W przebiegu zatrucia występują 2 grupy objawów:
objawy ze strony przewodu pokarmowego, takie jak nudności, wymioty, biegunka, bóle brzucha
objawy toksycznego działania toksyny botulinowej
osłabienie, bądź porażenie różnych grup mięśni, charakterystyczne i łatwo zauważalne jest opadanie powiek, nadające twarzy senny wyraz, podwójne widzenie
Najczęściej źródłem zatrucia są konserwy, często mięsne, ale również jarzynowe czy rybne.
Bywają to często przetwory wytwarzane w warunkach domowych, lub przeterminowana lub niewłaściwie przechowywana żywność zakupiona w handlu.
W ciężkich przypadkach zatruć może dojść do zatrucia śmiertelnego (10-25%) z powodu:
niewydolności oddechowej
zachłystowego zapalenia płuc
zatrzymania akcji serca.
Botulina
Botulina jest syntetyzowana jako pojedynczy polipeptydowy łańcuch o masie ok. 150 kDa.
W tej formie ma ona niską toksyczność, dlatego jest cięta przez bakteryjną proteazę do dwóch łańcuchów: lekkiego (A) o masie 50 kDa oraz ciężkiego (B) o masie 100 kDa.
Te dwa łańcuchy połączone są mostkiem disiarczkowym.
Toksyny od A do F to neurotoksyny, które zaburzają neuroprzekaźnictwo w obwodowych synapsach cholinergicznych przez zahamowanie uwalniania acetylocholiny, powodując porażenie wiotkie.

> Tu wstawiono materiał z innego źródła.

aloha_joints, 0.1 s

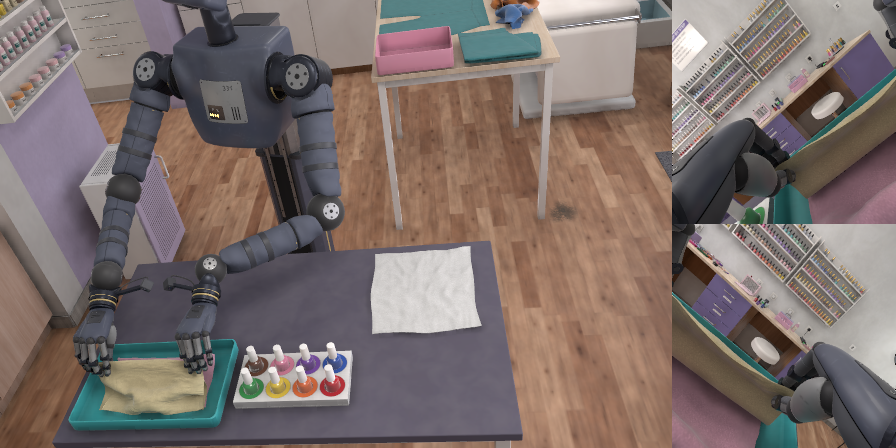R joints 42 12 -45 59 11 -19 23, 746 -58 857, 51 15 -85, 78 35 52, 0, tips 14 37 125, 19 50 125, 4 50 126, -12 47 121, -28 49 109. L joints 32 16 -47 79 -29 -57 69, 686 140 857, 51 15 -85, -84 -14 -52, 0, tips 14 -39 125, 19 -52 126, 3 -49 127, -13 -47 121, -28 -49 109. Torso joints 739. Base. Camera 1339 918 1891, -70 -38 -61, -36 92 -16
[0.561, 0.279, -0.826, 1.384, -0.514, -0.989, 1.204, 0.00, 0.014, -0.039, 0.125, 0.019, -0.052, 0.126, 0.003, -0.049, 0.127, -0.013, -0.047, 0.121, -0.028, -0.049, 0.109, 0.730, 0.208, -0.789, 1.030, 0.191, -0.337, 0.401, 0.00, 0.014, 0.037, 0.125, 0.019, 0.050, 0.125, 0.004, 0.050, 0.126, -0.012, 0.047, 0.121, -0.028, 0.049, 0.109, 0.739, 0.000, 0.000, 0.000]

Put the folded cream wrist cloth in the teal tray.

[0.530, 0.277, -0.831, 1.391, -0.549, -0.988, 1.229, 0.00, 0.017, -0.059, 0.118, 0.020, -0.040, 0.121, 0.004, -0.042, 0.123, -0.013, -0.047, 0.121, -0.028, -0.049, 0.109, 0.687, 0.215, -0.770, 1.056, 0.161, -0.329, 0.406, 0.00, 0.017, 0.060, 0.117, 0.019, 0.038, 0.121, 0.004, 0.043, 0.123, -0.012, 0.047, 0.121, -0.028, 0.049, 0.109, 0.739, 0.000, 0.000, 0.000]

Toksyna G jest jedyną toksyną, która nie jest związana z objawami chorobowymi.
Botulina nie powoduje odpowiedzi układu immunologicznego ponieważ dawka potrzebna do jego aktywacji jest już śmiertelna.
W minimalnych dawkach, botulina jest używana w dermatologii oraz w leczeniu bolesnych skurczy mięśni.
Komercyjnie dostępna jest pod nazwą Botox.
Wykorzystywane są tu głównie typ A oraz typ B tej toksyny.
Podanie małych dawek miejscowo do konkretnych mięśni twarzowych powoduje zablokowanie impulsów mięśniowych.
Osłabia to czasowo te mięśnie i wygładza niechciane zmarszczki.
Skutki uboczne - są przejściowe i nie występują u wszystkich, ale mogą dawać duży dyskomfort.
Należą tu przede wszystkim: mocne bóle głowy, opadające powieki czy krwiaki w miejscu iniekcji.
Dodatkową wadą jest konieczność ponownej aplikacji po ok. 6 miesiącach oraz wysoka cena zabiegu.